The model’s varying performance under different lighting conditions offers important insights into its strengths and limitations. While it performs very well under warm and strong light, where the LSKBlock and SPD-Conv work effectively together, its performance drops by about 1.2% in low-light situations. This highlights a significant challenge for real-world use. We believe that this decline is not only due to limited data but is also related to the model’s design. In low light, the large kernels in the LSKBlock may combine noisy areas, creating false features. At the same time, the SPD-Conv module, which normally preserves important details, can also amplify sensor noise and heat signatures from groups of animals. Additionally, the consistently lower detection rate for feeding behavior across all lighting conditions suggests that this activity may involve finer details that are not fully captured by our current features. The higher missed detection rate for darker-skinned pigs in low light further indicates a need for more diverse datasets to improve fairness and generalization. Therefore, future work should focus not only on adding more data but also on designing better models that can adapt to different lighting and reduce the impact of noise.
Under strong light, the contours of standing pigs become more distinct, leading to a clear improvement in detection performance. In contrast, feeding behavior is more susceptible to factors such as reflections, motion blur, loss of mouth detail, and glare from metal troughs. Therefore, it is recommended that future studies employ local enhancement techniques or multi-modal fusion (e.g., with infrared imaging) to address these challenges.
The limitations identified in this study, particularly under low-light conditions and with complex behavioral sequences, point the way for future research. To overcome these constraints, subsequent work will focus on three main directions. First, building on the real-time capability of our lightweight framework, we will expand the range of detectable behaviors to cover more welfare indicators. Second, and most importantly, the performance drop in low light strongly supports the integration of infrared imaging. This will help create a detection module that works regardless of lighting, directly addressing a key weakness found in our experiments. Finally, to go beyond static posture recognition, we plan to incorporate Transformer-based models to analyze behavioral sequences over time, such as feeding and excretion. This step from single-frame detection to sequence analysis is essential for progressing to predictive anomaly detection and smarter management systems.

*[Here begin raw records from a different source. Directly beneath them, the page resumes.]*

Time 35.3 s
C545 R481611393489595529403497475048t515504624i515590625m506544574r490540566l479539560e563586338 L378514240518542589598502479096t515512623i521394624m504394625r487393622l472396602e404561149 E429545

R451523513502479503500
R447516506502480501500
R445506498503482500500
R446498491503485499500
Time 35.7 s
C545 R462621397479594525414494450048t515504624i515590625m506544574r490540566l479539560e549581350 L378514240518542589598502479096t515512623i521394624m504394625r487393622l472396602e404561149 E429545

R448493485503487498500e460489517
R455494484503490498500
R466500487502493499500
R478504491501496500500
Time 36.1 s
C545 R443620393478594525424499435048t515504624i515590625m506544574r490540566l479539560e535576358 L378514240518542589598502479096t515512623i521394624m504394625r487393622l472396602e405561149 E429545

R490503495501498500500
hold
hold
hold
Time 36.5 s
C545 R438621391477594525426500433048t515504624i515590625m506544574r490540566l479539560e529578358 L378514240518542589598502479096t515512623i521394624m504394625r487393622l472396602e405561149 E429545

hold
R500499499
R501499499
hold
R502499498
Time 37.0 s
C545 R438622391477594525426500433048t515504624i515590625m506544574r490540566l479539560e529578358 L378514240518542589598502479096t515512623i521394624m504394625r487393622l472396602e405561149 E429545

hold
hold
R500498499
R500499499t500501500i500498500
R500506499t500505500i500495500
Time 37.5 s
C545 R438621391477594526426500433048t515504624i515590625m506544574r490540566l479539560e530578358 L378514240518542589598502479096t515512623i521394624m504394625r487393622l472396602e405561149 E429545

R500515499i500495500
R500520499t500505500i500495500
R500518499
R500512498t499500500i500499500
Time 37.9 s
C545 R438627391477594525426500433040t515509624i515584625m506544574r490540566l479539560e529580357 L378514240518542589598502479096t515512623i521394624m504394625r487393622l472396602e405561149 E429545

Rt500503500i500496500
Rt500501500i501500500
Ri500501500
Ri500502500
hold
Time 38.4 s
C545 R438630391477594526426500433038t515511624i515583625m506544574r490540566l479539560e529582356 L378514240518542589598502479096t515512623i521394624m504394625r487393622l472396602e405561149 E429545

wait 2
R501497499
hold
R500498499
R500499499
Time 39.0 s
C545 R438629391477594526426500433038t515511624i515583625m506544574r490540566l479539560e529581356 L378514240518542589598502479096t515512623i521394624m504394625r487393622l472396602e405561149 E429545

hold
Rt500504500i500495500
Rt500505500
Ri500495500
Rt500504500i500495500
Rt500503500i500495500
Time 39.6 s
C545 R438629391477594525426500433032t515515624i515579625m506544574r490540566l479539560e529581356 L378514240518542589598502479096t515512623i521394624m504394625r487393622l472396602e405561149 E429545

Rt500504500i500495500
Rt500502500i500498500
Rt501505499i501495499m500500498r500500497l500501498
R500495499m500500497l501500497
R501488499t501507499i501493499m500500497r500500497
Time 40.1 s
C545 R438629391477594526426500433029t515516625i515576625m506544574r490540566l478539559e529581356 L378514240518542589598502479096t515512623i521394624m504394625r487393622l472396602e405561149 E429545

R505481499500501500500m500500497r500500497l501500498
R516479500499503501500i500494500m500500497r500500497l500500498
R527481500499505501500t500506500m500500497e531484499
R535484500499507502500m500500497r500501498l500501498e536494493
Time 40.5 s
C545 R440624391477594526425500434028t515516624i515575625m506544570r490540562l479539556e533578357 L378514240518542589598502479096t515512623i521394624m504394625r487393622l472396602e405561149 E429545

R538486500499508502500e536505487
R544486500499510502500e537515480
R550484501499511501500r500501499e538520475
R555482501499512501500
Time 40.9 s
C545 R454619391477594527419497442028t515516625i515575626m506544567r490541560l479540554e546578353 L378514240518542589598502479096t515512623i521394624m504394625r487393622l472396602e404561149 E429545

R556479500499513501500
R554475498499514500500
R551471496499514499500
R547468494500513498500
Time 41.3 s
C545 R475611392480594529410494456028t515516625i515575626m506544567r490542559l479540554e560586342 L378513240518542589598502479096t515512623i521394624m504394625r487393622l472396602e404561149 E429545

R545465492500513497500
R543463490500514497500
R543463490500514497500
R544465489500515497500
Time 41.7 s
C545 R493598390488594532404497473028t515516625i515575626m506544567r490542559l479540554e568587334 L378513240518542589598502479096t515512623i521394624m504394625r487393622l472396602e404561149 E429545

Our model can accurately identify pig postures such as standing and lying, making automated behavior monitoring more practical. For example, it reliably detects standing behavior with 94.9% accuracy, which can help managers identify health issues early and intervene promptly. If a pig’s standing pattern changes, the system can alert managers to potential problems such as lameness. The model also distinguishes between lateral and prone lying postures, providing an objective way to assess animal comfort and welfare. Although full integration with veterinary knowledge for computer-aided diagnosis remains a future goal, our model offers a robust tool for collecting high-quality, long-term behavioral data. This data is essential for linking specific behavioral changes to diseases. Overall, this study not only provides an effective recognition model but also supports the transition toward data-driven management strategies that can improve both animal welfare and farm profitability.